Cubes
by Queue
Story Notes: Written in November 2004 for the Ice challenge on ds_flashfiction, and for Aerye.
"Ah, shitshitshit...yeowch! Kowalski, godammit, this shirt is fucking silk!"
Perfect timing. By the time Vecchio untwists from the knot he's tied himself into trying--and failing--to get at the ice cubes I slipped down his back when he wasn't looking, I'm lounging at my desk, boots crossed on top of it, relaxed and ready to go. I think about trying for an innocent look to go with the pose, but decide (1) I can't pull it off and (b) it's not worth it anyway: a smirk'll be so much more irritating, and irritating Vecchio is the name of the game today. And hey, I'm thinking it worked, because I'm getting the patented Vecchio Is Pissed stare, which means I've gotten under his skin enough to disturb that undercover-blues persona of his, that too-hip-to-be-square thing he thinks he's got going on when we all know where he's been and what he grew up running away from.
Sure enough, he's falling for it, starting toward me, smoke coming out his ears. "Kowalski, you asshole, if you've ruined this shirt I swear I'm gonna strangle you with it. Are you bored or something? Not enough crime in Chicago to occupy your tiny brain, so you gotta create some by ruining my shirt? Tired of jerking off in the men's room? Left your knitting at home? Jesus-- "
"Vecchio!" Welsh is standing in the door of his office, arms crossed, standard-issue Ray-wrangling look on his face. I manage not to look at him--took me a while to get out of that habit, believe me, but I finally kicked it, and not a minute too soon. "I sympathize, reluctantly, with your desire to preserve your wardrobe from Detective Kowalski's tender ministrations. However, I do not sympathize with your desire to do so in the middle of my bullpen, where some of your fellow cops are actually trying to earn their daily pay. Take it outside, gentlemen, and don't bring it back in until you've gotten it out of your systems."
Fine with me--exactly what I was shooting for, though I'm not gonna say so--so I stand up and walk past Vecchio, right through his personal space, still smirking at him.
"Coming, Vecchio?"
Out of the corner of my eye I can see Vecchio's fists clench, and I'm betting he's got his mouth open, ready to argue--with me, with Welsh, with anyone dumb enough to open his mouth right now. But I've been watching Vecchio, and I've got his number: scratch his tough-guy surface and the obedient little Catholic boy's right there, ready and waiting. When push comes to shove, Vecchio does what he's told.
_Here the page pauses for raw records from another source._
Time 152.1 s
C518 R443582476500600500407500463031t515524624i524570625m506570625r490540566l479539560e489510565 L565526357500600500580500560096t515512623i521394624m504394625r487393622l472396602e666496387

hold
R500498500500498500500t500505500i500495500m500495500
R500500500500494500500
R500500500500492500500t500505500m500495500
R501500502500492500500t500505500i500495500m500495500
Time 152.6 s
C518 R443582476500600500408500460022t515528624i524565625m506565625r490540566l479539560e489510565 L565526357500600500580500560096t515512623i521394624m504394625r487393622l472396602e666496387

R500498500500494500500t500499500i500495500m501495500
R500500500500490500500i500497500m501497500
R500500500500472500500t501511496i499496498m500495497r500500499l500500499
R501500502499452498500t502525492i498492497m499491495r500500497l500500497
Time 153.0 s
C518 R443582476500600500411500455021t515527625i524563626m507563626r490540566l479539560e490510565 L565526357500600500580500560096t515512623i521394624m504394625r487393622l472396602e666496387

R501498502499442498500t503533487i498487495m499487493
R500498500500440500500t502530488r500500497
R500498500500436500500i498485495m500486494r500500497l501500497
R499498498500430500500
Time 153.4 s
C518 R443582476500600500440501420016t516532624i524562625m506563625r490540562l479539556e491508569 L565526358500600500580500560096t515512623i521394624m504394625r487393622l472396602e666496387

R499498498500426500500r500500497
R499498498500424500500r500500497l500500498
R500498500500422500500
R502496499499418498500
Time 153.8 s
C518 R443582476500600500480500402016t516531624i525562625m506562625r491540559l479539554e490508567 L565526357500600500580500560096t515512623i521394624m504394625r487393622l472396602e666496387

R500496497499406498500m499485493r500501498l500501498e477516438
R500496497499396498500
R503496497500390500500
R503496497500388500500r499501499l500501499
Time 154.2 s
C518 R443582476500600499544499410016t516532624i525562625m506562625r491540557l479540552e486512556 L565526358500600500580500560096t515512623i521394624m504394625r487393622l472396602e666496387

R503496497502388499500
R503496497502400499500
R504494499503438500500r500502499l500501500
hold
This time's no exception: I can hear him behind me, breathing hard, practically stomping in those expensive shoes. I laugh at him, just loud enough that he can hear, and the stomps get louder--but they don't stop, which pretty much proves my point.
First thing he does once we're out back is pull his shirt out of his pants and shake the rest of the ice out onto the ground. I lean back against the wall, one foot up and my hands in the pockets of my jeans, and just watch the show. I sneaked a pretty good handful down past his collar--long skinny fingers have a lot of uses--so some of the cubes are still whole, but not many. Looks like one or two went even farther than I'd hoped, because now he's worked a hand down the back of those pants and the look on his face says there's ice in some brand new places.
"Of all the juvenile tricks to pull-- What is it with you, Kowalski? You got a problem with me? Because Jesus, you just can't keep your hands off of me for a fuckin' second, can you."
There it is--the perfect opening, and my mum didn't raise any idiots, so...
"Nope," I say.
I wait for it to sink in. Three...two...one...bingo, he's got it, he's there. I can see the jolt run through him, a quick shock to the system; his head comes up so fast I'm thinking he'll have a little whiplash later and he freezes, staring at me hard, not blinking. I raise an eyebrow and push my hips out towards him, just a little, just to make sure he's getting the full story--he's a little slow sometimes, I don't want to confuse him.
God, I love this part, this point where I've made all the moves I'm gonna make and the other guy's gotta decide: fight? or fuck? I'm pretty sure I know which way Vecchio'll jump--like I said, I've been watching him for a while now--but hey, if he takes a swing at me I can handle that, too. It'll go my way in the end.
Vecchio's moving again, moving my way, one hand closed around the last piece of ice he rescued, and his mouth's tight and his eyes are slitted and his cock--I take a quick look to check--is hard enough to prove he dresses left. Hah. Fuck and fight, then. Suits me fine. When he gets close enough he opens both hands, dropping the ice, and shoves me in the chest, hard. But - surprise, surprise - there's no follow-up punch. Instead, he leaves his hands on me, leaning his weight on them, breathing with a little whine in it now. He's still staring at me, and his hands are rubbing circles around my nipples, and the cold wetness is sinking into my shirt the way I bet it's done all down his back.
I was right. Vecchio wants this; he wants it as much as I do. He may not know it yet, but he's working it out.
And when he does?
Fuck ice: there's gonna be fireworks.